PEMALANG, iNewsPemalang.id – Sebuah video viral berdurasi 1 menit 53 detik yang menampilkan kondisi Kantor Desa Kaligelang, Kecamatan Taman, Kabupaten Pemalang, dalam keadaan terlihat sepi pada Rabu (4/2/2026) pagi, viral di media sosial dan memicu persepsi negatif terhadap kinerja Pemerintah Desa Kaligelang.
Video tersebut diunggah melalui akun Facebook atas nama Sri Suharyati. Dalam narasinya, perekam video menyebutkan bahwa dirinya datang ke balai desa sekitar pukul 08.30 WIB dan menilai seharusnya pada jam tersebut perangkat desa sudah hadir untuk melayani masyarakat.
Unggahan itu menimbulkan kesan seolah-olah perangkat desa tidak disiplin dan abai terhadap jam pelayanan, tanpa disertai konfirmasi atau penjelasan dari pihak pemerintah desa.
Menanggapi hal tersebut, iNews Pemalang mendatangi Kantor Desa Kaligelang, Jumat (6/2/2026) untuk meminta klarifikasi resmi.
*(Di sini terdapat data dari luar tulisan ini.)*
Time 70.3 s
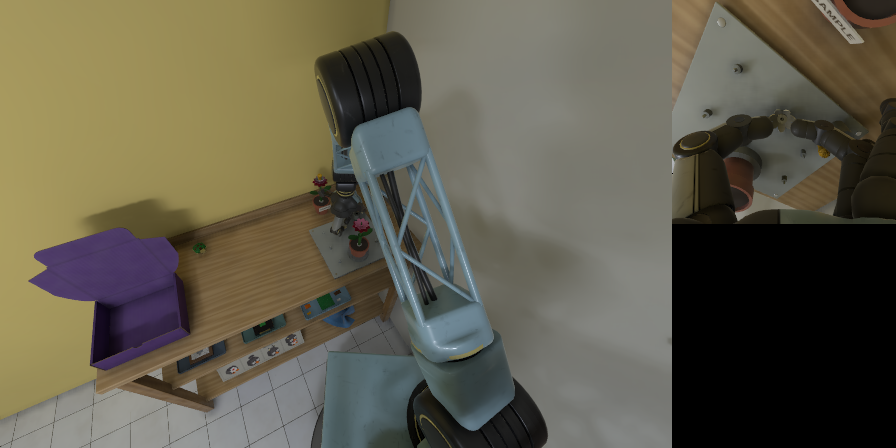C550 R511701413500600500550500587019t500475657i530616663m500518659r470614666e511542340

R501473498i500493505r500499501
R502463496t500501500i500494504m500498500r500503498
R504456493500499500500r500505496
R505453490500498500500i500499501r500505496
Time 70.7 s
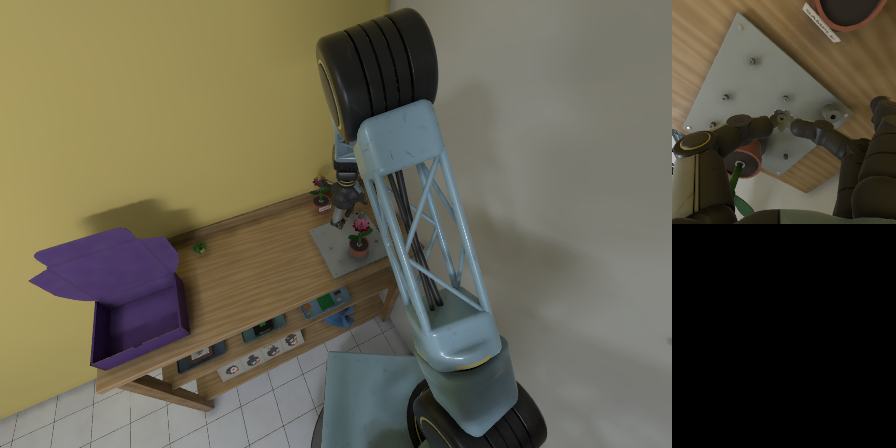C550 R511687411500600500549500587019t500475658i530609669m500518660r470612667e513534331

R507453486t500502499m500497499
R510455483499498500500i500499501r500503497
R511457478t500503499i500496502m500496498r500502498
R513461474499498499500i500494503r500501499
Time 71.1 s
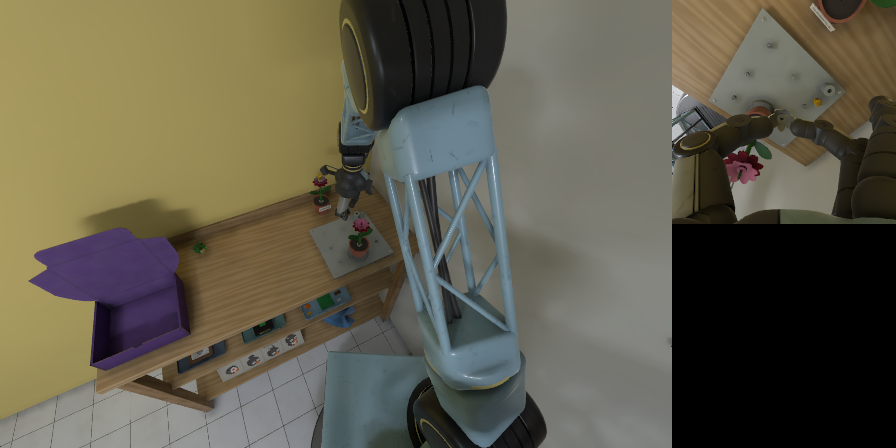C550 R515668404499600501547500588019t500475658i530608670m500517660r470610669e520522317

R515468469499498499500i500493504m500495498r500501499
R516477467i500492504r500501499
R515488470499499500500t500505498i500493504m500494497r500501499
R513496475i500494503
Kepala Desa Kaligelang, Agus Sudibyo, bersama sejumlah perangkat desa, memberikan penjelasan kronologis sekaligus meluruskan informasi yang dinilai tidak utuh dan cenderung menyudutkan pemerintah desa.
Agus menjelaskan bahwa pengunggah video merupakan warga pendatang bernama Sri Suharyati, yang berdomisili di Perumahan PIR Desa Kaligelang Blok E Nomor 46. Ia menyebutkan bahwa peristiwa ini berawal dari pengurusan administrasi Surat Kematian yang sebelumnya telah beberapa kali dijelaskan prosedur dan ketentuannya.
Kronologis
Menurut Agus, pada Senin (2/2/2026) sekitar pukul 10.00 WIB, seorang anak laki-laki datang ke balai desa untuk mengurus Surat Kematian. Namun berkas persyaratan belum lengkap, sehingga diminta untuk dilengkapi terlebih dahulu.
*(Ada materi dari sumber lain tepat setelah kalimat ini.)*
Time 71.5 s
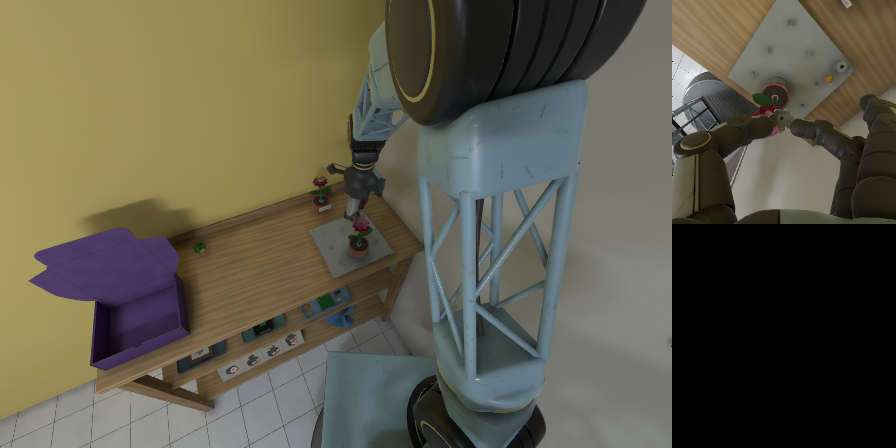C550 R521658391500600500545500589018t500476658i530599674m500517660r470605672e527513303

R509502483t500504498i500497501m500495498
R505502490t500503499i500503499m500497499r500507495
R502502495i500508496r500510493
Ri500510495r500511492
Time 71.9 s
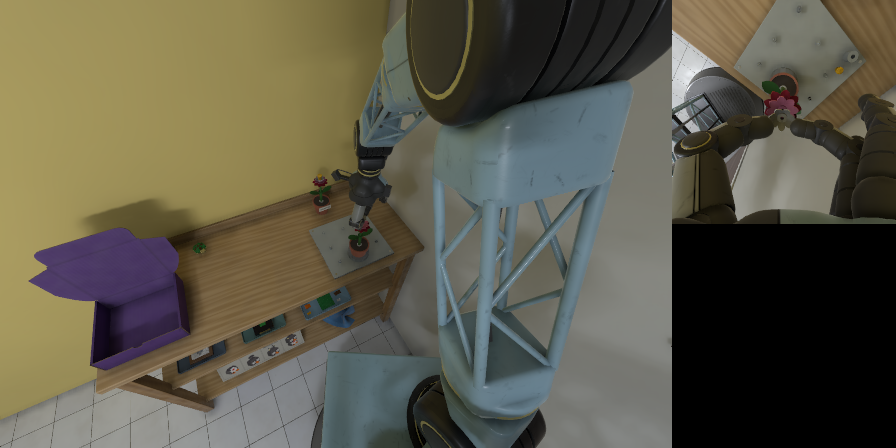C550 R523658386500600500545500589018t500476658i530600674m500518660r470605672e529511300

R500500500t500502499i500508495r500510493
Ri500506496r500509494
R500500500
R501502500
Keesokan harinya, Selasa (3/2/2026) sekitar pukul 11.00 WIB, Sri Suharyati yang merupakan ibu dari anak laki-laki tersebut datang langsung ke kantor desa untuk mengurus Surat Kematian, Surat Pemakaman, serta legalisir sejumlah dokumen kependudukan. Namun untuk legalisir Buku Nikah, pihak desa menyarankan agar dilakukan di Kantor Urusan Agama (KUA) yang menerbitkan dokumen tersebut.
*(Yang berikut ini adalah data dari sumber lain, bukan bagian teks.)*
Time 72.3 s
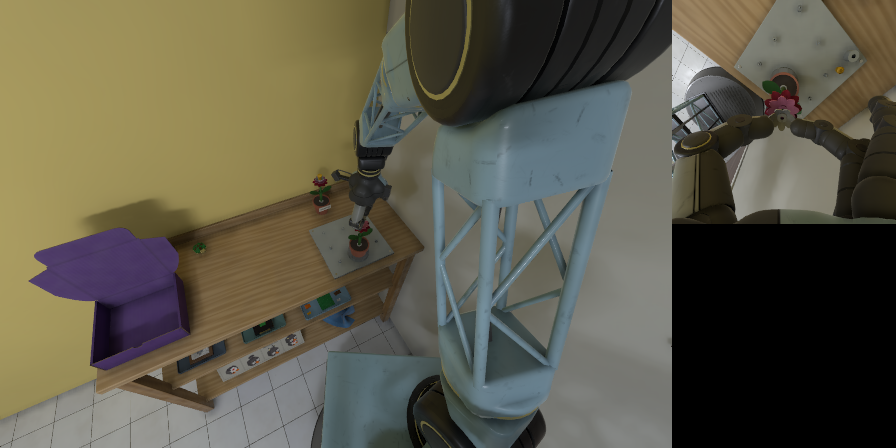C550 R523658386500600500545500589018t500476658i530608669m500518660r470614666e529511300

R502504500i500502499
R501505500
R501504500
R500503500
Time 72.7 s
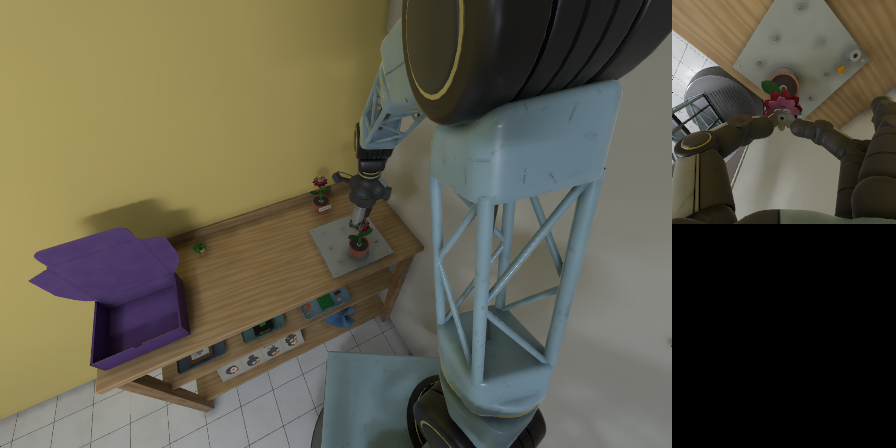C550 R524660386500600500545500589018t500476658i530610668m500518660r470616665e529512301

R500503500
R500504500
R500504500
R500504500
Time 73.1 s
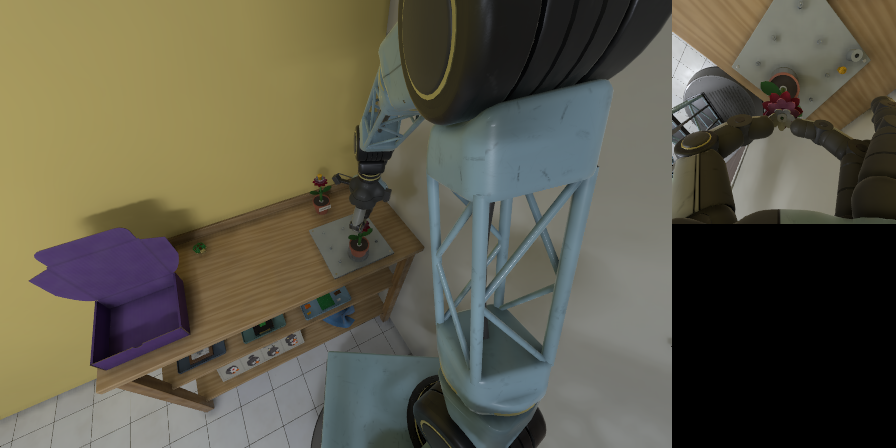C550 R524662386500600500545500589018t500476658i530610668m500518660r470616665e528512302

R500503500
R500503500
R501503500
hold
“Namun yang bersangkutan tetap memaksa agar legalisir Buku Nikah dilakukan di balai desa,” ujar Agus.
Hari berikutnya, Rabu (4/2/2026), Sri Suharyati kembali datang dengan tujuan meminta dibuatkan Surat Pemakaman. Padahal, lokasi pemakaman yang dimaksud berada di luar wilayah Desa Kaligelang, yakni di Ciamis, sehingga tidak dapat diproses oleh pemerintah desa setempat.
Terkait waktu perekaman video, Agus menjelaskan, peristiwa tersebut terjadi saat Sri Suharyati tiba di Kantor Desa Kaligelang pada Rabu (4/2/2026).
Agus mengatakan bahwa dirinya belum berada di balai desa pada pagi hari tersebut karena sedang melayat tetangga yang meninggal dunia tepat di depan rumahnya. Meski demikian, perangkat desa sudah mulai berdatangan dan sudah ada yang berada di kantor, yakni Kaur Perencanaan Desa Kaligelang, Dea Yulianto.